Standard Guide for General Design Considerations for Hot Cell Equipment

SIGNIFICANCE AND USE
4.1 The purpose of this guide is to provide general guidelines for the design and operation of hot cell equipment to ensure longevity and reliability throughout the period of service.  
4.2 It is intended that this guide record the general conditions and practices that experience has shown is necessary to minimize equipment failures and maximize the effectiveness and utility of hot cell equipment. It is also intended to alert designers to those features that are highly desirable for the selection of equipment that has proven reliable in high radiation environments.  
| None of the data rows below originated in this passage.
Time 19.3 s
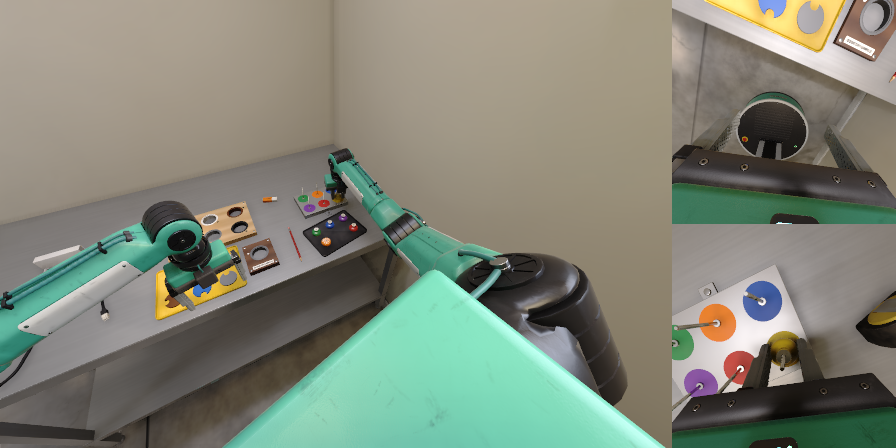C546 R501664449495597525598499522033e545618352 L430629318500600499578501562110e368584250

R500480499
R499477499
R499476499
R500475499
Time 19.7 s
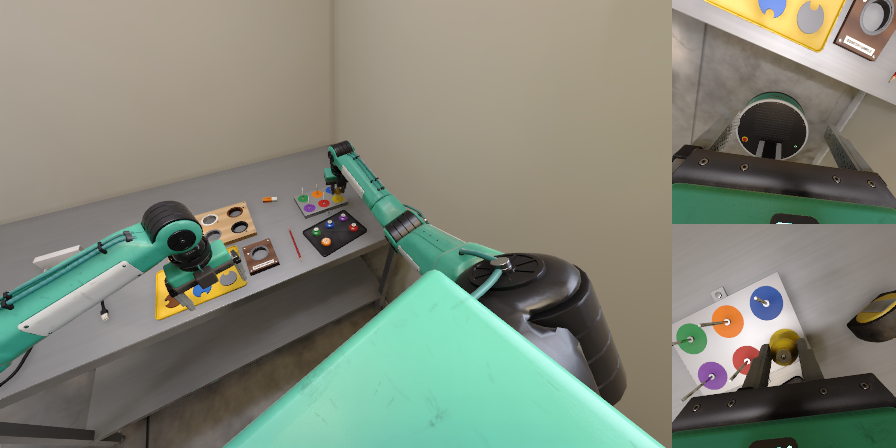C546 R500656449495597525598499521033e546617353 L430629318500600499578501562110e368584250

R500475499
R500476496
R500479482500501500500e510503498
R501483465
4.3 This guide is intended as a supplement to other standards, and to federal and state regulations, codes, and criteria applicable to the design of equipment intended for hot cell use.  
4.4 This guide is intended to be generic and to apply to a wide range of types and configurations of hot cell equipment.
SCOPE
1.1 Intent:  
1.1.1 The intent of this guide is to provide general design and operating considerations for the safe and dependable operation of remotely operated hot cell equipment. Hot cell equipment is hardware used to handle, process, or analyze nuclear or radioactive material in a shielded room. The equipment is placed behind radiation shield walls and cannot be directly accessed by the operators or by maintenance personnel because of the radiation exposure hazards. Therefore, the equipment is operated remotely, either with or without the aid of viewing.  
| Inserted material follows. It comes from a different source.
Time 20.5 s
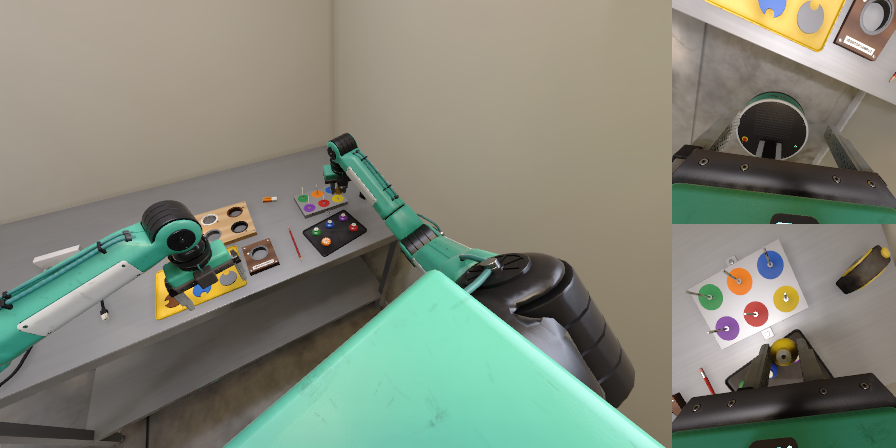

1.1.2 This guide may apply to equipment in other radioactive remotely operated facilities such as suited entry repair areas, canyons or caves, but does not apply to equipment used in commercial power reactors.  
1.1.3 This guide does not apply to equipment used in gloveboxes.  
1.2 Applicability:  
1.2.1 This guide is intended for persons who are tasked with the planning, design, procurement, fabrication, installation, or testing of equipment used in remote hot cell environments.  
1.2.2 The equipment will generally be used over a long-term life cycle (for example, in excess of two years), but equipment intended for use over a shorter life cycle is not excluded.  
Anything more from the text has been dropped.